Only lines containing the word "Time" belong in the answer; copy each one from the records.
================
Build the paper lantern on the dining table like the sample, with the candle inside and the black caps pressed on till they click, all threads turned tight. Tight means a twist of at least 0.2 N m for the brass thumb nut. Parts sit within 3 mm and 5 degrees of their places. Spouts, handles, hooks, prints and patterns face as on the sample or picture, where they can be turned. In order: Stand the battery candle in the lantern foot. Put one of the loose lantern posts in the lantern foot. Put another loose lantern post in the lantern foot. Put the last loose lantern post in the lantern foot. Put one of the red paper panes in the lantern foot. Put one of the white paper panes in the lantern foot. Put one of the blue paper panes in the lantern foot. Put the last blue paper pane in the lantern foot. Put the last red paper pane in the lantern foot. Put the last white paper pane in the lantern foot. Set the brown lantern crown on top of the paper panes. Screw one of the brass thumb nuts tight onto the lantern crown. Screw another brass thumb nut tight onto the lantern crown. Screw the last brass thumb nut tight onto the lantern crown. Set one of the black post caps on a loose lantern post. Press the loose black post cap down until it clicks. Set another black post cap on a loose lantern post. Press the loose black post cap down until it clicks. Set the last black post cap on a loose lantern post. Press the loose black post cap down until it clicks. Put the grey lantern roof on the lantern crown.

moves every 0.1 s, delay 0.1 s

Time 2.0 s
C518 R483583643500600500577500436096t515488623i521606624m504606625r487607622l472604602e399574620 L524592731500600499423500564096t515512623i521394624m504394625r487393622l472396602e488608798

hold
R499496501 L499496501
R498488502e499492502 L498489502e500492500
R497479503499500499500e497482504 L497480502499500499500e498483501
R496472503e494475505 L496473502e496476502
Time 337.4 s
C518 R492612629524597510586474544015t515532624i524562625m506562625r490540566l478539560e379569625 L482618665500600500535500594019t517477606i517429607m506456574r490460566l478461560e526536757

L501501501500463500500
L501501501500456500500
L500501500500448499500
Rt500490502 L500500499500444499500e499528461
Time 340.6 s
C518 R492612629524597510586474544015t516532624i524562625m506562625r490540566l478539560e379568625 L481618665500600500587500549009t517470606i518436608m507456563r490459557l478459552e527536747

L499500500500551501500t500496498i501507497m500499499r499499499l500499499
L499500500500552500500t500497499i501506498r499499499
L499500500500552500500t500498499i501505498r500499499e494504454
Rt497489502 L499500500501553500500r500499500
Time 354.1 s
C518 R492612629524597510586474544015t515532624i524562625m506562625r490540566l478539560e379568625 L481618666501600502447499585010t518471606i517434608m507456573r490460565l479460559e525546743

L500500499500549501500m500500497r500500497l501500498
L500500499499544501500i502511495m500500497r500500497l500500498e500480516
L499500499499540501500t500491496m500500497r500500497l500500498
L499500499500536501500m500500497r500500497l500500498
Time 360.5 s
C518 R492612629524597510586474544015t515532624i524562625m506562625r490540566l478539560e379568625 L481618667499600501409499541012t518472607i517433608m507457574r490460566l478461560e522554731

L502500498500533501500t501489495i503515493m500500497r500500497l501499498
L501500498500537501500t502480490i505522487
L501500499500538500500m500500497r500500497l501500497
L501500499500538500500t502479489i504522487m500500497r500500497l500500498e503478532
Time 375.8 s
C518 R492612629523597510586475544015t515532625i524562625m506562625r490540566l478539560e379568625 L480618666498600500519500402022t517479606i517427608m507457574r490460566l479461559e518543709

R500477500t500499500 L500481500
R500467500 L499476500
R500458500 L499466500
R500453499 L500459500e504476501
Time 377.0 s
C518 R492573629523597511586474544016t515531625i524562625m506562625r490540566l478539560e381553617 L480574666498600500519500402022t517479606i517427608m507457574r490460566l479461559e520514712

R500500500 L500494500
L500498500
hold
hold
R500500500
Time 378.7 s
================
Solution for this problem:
Time 2.0 s
Time 337.4 s
Time 340.6 s
Time 354.1 s
Time 360.5 s
Time 375.8 s
Time 377.0 s
Time 378.7 s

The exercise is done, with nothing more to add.